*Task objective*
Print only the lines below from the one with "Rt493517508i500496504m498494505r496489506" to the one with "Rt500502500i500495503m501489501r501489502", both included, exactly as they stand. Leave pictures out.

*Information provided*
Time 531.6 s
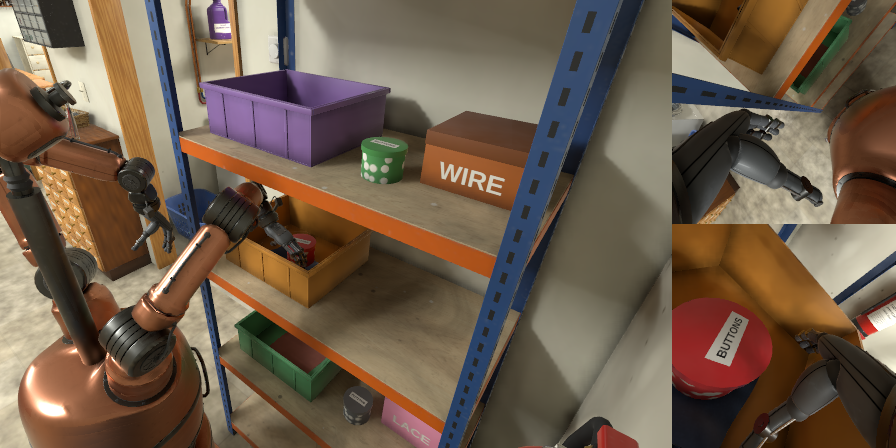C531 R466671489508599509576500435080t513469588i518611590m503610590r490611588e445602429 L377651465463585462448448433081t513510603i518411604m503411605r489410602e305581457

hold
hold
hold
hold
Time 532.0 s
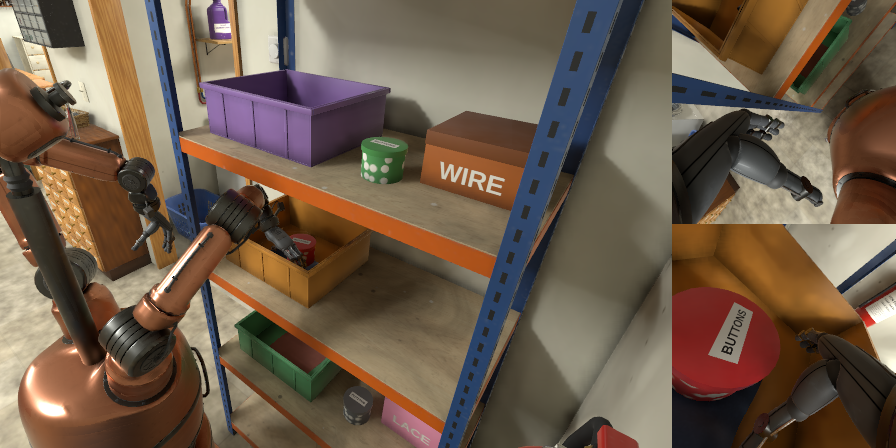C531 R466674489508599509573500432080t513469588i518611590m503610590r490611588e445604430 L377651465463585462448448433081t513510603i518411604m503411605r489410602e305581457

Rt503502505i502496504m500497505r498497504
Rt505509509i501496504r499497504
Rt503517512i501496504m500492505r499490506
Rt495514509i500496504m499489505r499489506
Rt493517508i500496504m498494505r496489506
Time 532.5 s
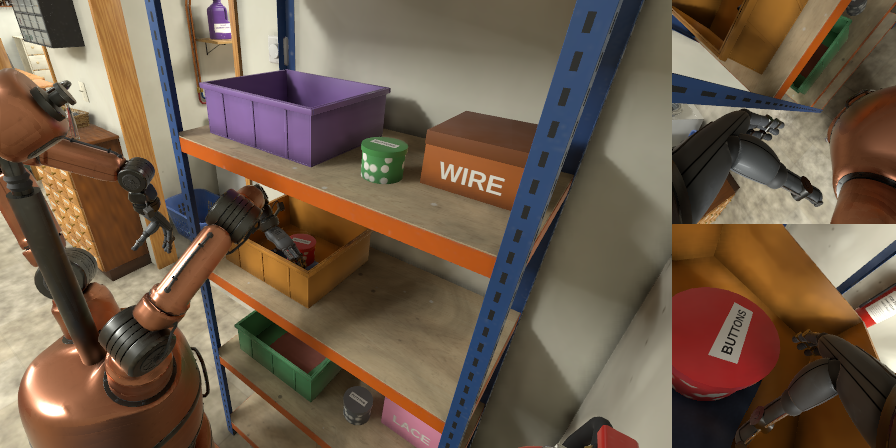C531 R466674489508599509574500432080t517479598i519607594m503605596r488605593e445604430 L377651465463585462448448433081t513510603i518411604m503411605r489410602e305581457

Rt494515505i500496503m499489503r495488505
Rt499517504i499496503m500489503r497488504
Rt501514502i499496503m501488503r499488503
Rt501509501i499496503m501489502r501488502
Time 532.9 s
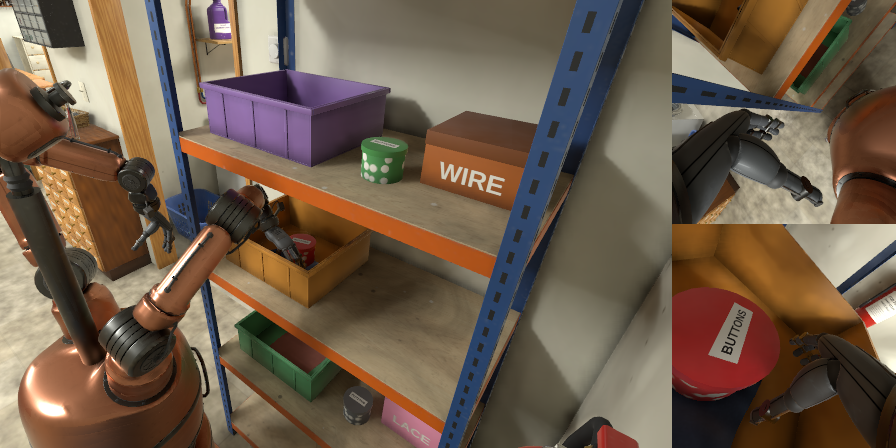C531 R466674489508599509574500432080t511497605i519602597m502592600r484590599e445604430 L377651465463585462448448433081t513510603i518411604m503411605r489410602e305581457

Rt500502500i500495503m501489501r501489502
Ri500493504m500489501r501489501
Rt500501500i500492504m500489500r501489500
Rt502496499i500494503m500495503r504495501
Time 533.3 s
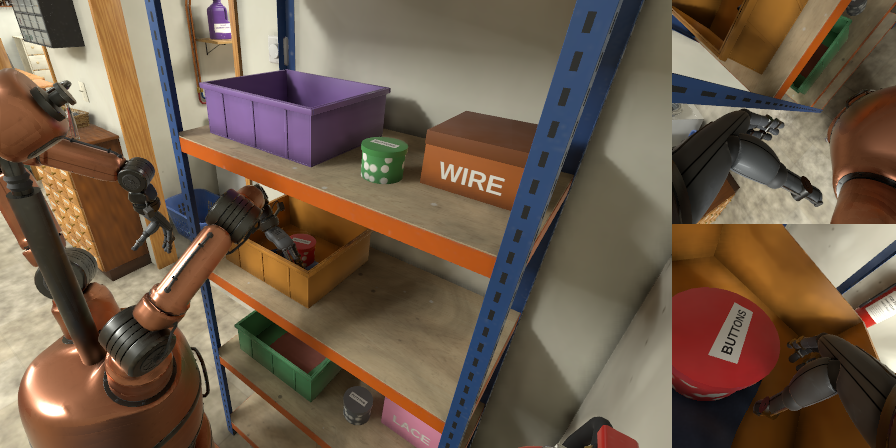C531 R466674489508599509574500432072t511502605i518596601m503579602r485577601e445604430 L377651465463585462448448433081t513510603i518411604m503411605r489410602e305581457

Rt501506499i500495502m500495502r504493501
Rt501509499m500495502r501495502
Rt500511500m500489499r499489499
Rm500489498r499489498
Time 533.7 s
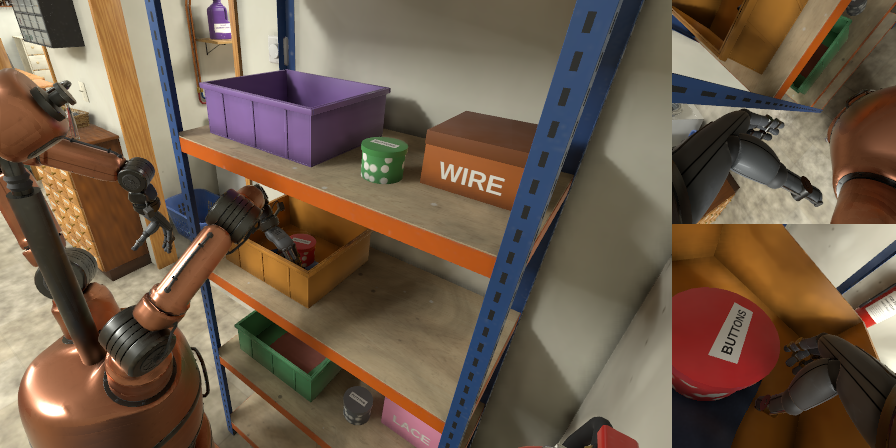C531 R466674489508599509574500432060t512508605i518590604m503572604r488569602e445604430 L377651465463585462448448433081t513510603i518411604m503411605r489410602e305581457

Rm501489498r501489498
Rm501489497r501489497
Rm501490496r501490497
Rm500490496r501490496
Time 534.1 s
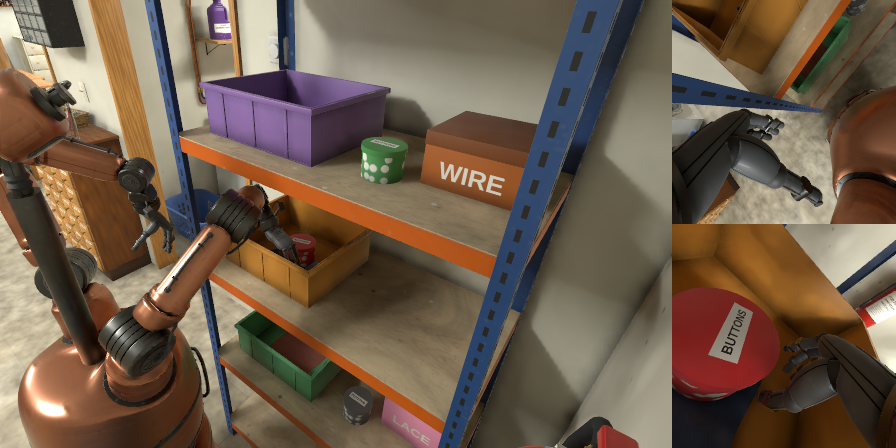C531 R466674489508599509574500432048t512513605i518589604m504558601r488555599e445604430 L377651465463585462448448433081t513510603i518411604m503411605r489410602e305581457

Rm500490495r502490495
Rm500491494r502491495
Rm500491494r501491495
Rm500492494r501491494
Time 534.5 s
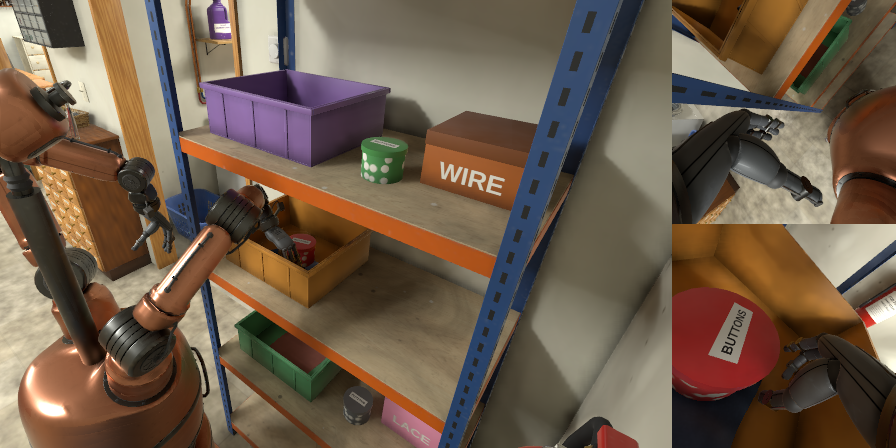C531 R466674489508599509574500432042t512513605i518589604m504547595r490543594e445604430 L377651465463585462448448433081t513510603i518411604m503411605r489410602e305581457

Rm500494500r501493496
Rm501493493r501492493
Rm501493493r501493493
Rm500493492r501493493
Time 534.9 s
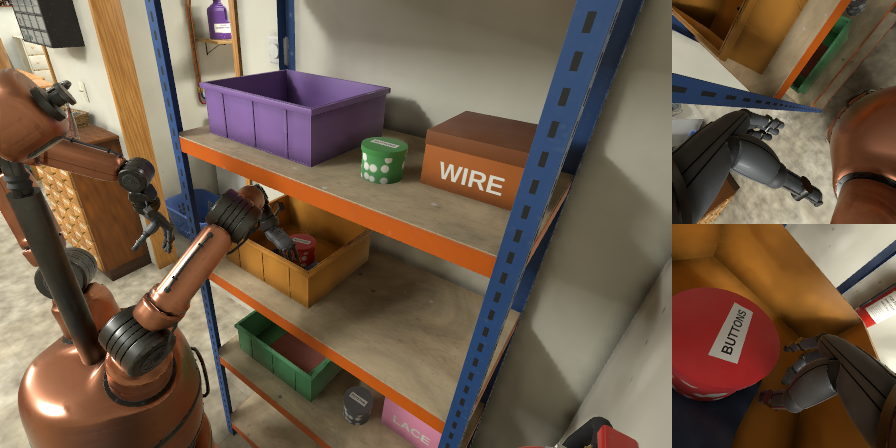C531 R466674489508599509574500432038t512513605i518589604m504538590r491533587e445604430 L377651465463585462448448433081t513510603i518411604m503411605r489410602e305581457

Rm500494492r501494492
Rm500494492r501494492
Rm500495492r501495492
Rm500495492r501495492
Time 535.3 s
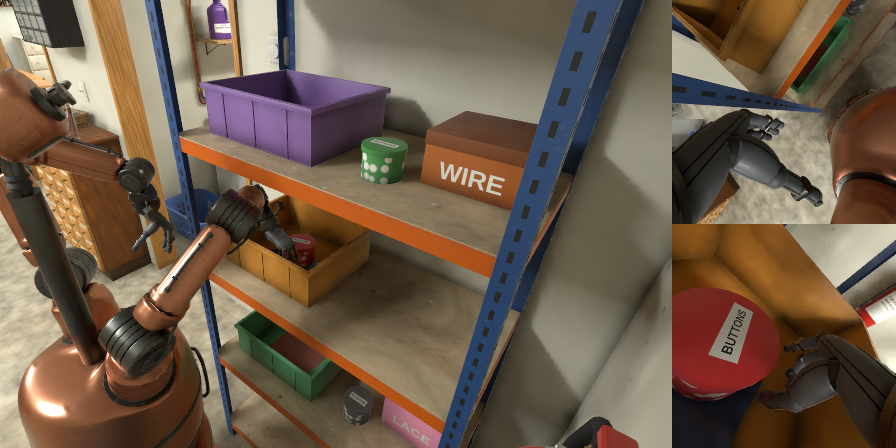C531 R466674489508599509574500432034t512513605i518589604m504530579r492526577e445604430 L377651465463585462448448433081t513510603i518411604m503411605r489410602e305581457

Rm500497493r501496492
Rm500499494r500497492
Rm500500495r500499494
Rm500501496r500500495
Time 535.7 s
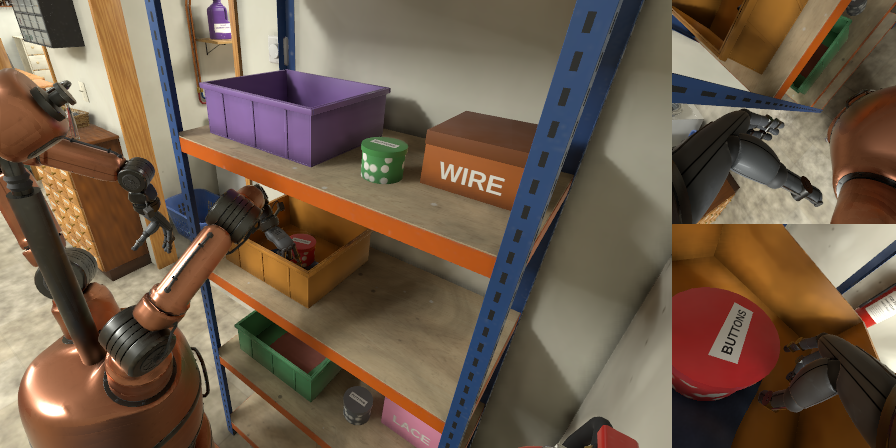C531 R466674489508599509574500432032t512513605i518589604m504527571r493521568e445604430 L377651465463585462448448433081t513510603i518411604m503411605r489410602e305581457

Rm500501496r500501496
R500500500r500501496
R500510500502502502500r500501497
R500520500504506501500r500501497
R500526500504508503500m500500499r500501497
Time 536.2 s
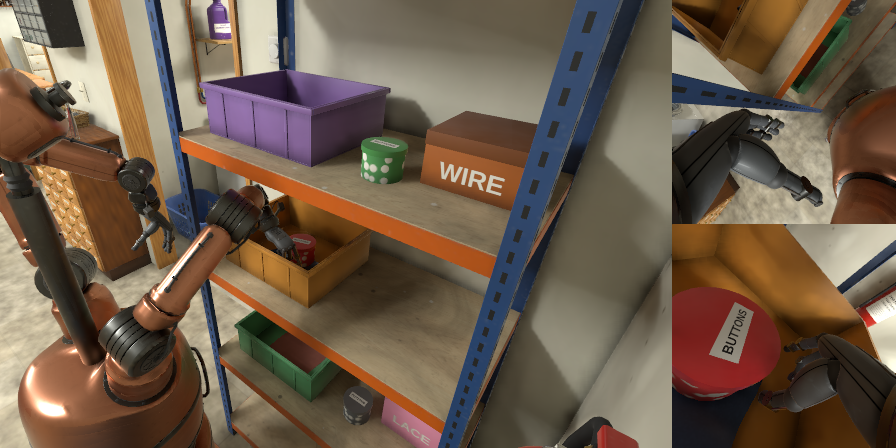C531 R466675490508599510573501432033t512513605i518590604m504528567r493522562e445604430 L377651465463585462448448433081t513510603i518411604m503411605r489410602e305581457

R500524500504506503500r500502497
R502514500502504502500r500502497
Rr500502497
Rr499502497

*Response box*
Rt493517508i500496504m498494505r496489506
Time 532.5 s
C531 R466674489508599509574500432080t517479598i519607594m503605596r488605593e445604430 L377651465463585462448448433081t513510603i518411604m503411605r489410602e305581457

Rt494515505i500496503m499489503r495488505
Rt499517504i499496503m500489503r497488504
Rt501514502i499496503m501488503r499488503
Rt501509501i499496503m501489502r501488502
Time 532.9 s
C531 R466674489508599509574500432080t511497605i519602597m502592600r484590599e445604430 L377651465463585462448448433081t513510603i518411604m503411605r489410602e305581457

Rt500502500i500495503m501489501r501489502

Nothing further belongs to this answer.